Hi! Just a little afterthought here. I'm considering starting a monthly or bi-monthly #ThursdayThoughts Twitter chat. It would be the kind of thing where I ask questions pertaining to the most recent topics and we can all discuss on Twitter since it's a much more immediate environment. Would you be interested? Would you participate in that? If you have any opinions on this, please comment or tweet me. I would love some of your input.


  1. Oh man - you made a great point that I had thought about but somehow forgot to put into my post. I totally agree that if I cry during a read, I know it's going to be a highly rated book for me because it means I CARE. If I didn't care, I wouldn't be crying, I'd be bored.

    I don't think I actively avoid sad reads; I just think that I need to be in the exact right mood for them or else they won't be enjoyable if that makes sense?

    1. I definitely agree with the mood thing.
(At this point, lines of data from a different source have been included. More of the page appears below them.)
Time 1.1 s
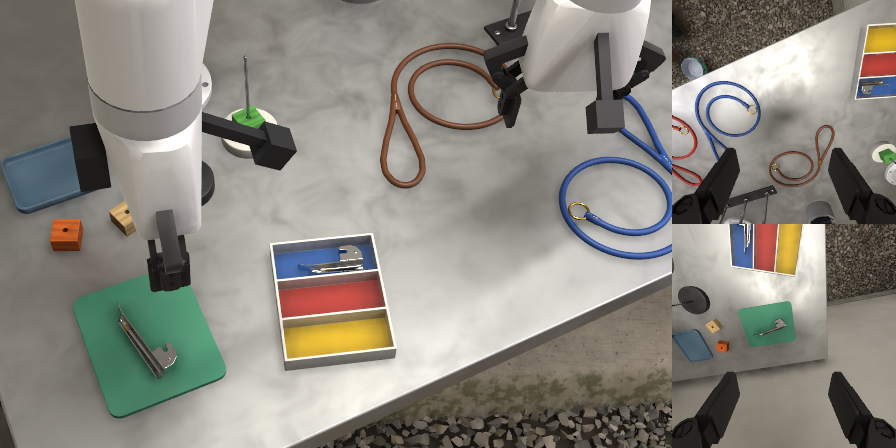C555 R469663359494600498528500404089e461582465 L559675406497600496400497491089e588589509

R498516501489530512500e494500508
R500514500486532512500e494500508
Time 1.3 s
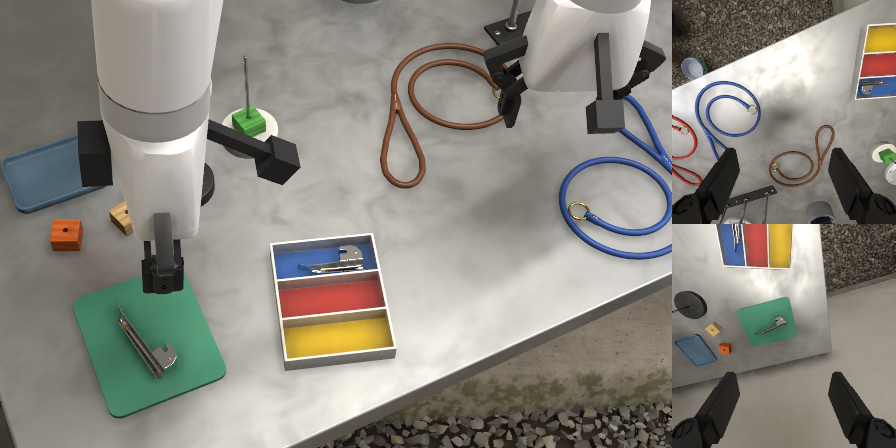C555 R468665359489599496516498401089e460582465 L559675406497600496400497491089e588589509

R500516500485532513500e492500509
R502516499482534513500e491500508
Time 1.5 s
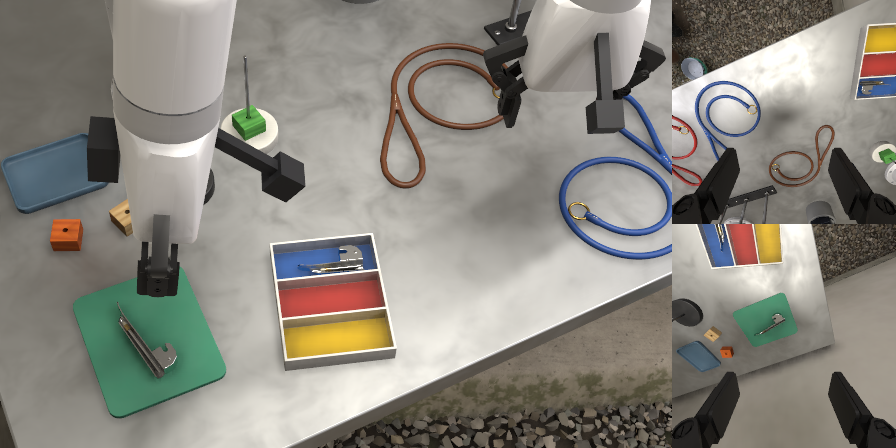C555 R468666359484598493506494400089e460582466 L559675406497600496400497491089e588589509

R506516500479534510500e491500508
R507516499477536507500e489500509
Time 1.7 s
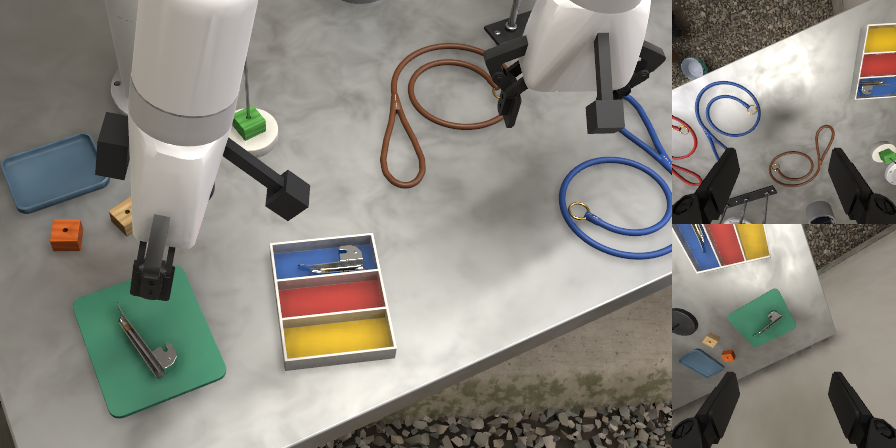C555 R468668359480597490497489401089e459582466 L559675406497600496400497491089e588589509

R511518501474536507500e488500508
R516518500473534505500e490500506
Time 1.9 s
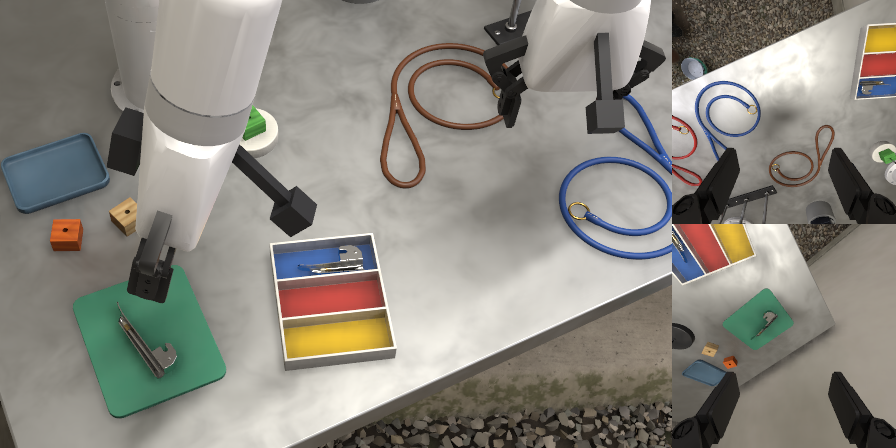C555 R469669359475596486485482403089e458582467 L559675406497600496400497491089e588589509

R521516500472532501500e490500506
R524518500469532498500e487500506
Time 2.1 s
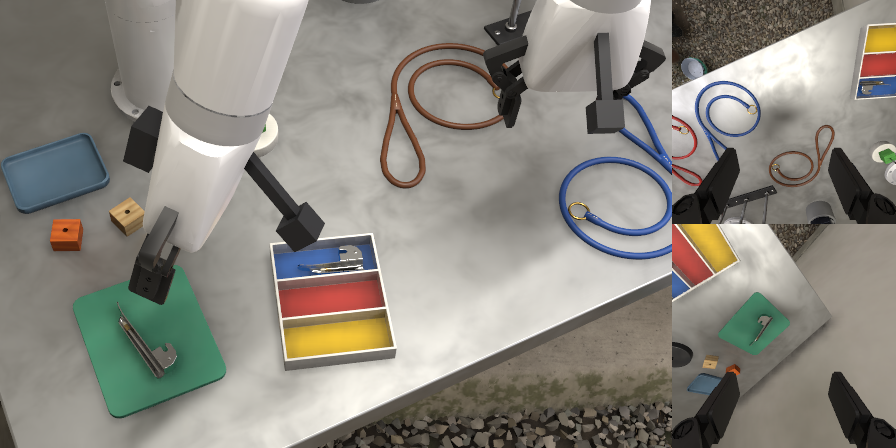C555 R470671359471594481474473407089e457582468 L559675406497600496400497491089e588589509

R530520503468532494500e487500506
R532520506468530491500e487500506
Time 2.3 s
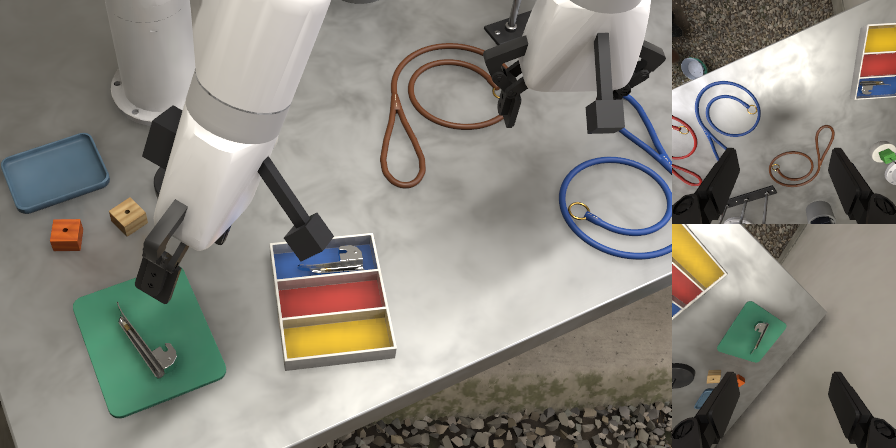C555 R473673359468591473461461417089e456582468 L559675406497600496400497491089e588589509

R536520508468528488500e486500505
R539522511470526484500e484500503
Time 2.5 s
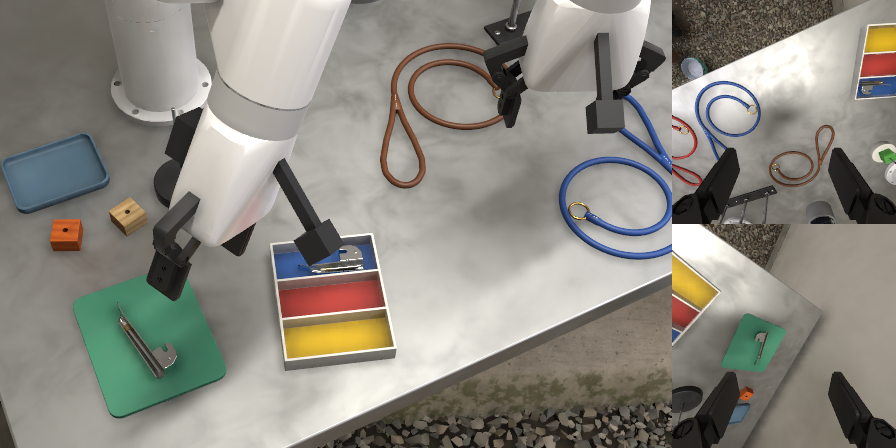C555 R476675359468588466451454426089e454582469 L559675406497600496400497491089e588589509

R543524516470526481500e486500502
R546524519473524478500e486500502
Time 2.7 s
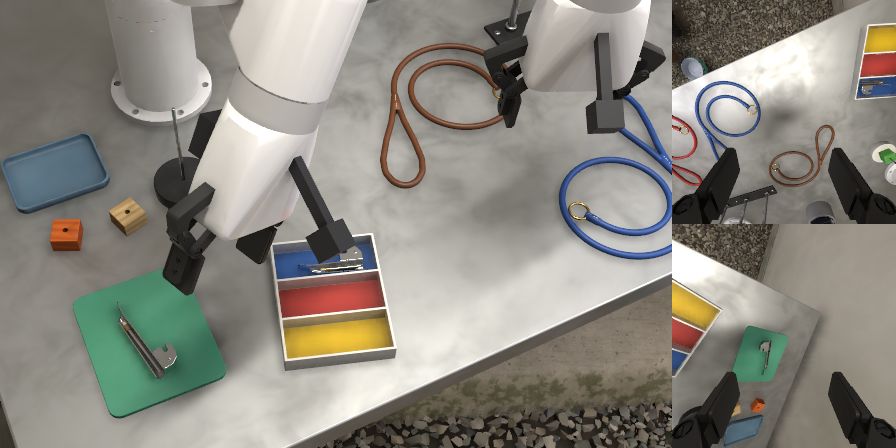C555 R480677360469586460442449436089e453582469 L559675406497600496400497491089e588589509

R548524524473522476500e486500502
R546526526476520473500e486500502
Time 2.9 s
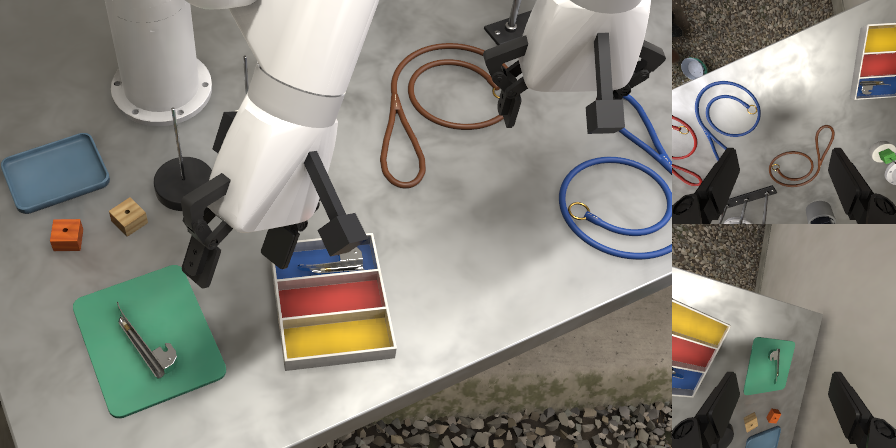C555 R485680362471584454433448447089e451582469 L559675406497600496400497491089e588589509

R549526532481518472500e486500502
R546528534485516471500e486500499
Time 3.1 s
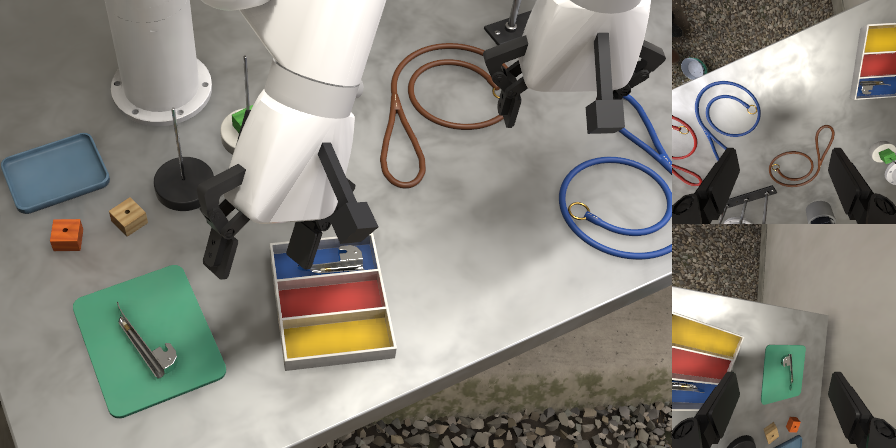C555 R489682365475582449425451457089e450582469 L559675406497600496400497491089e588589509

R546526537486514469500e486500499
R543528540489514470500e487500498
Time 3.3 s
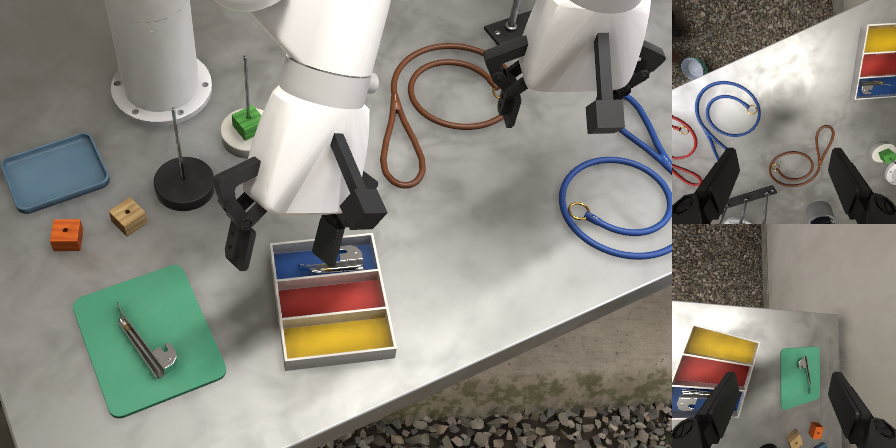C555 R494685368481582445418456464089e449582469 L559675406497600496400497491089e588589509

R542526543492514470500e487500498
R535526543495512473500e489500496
Something else I realized after writing this is that I really like most sad movies. My favorite movie is Titanic, for crying out loud. So, it's odd that I would kind of avoid the more sad books. But, I think it has to do with the what a book gets you emotionally vs. a movie. I think I become more attached to the book/characters since I'm with them longer. If that makes sense.

  2. I love this weeks topic, I am a total crier. I actually love books that make me cry and yet hate them at the same time. I love that the author has managed to get me to care so much, but I hate that the book is soooo sad because I love a happy ending. I will definitely read a book if I think it will bring out such strong emotions in me, it's part of the reason I read TFIOS - but I actually didn't cry at that one.

  3. You made an excellent point about how crying makes us realize that we actually cared about the book we read. I didn't think of that point! I cry very easily, and I probably cry while reading books that others probably do not cry during.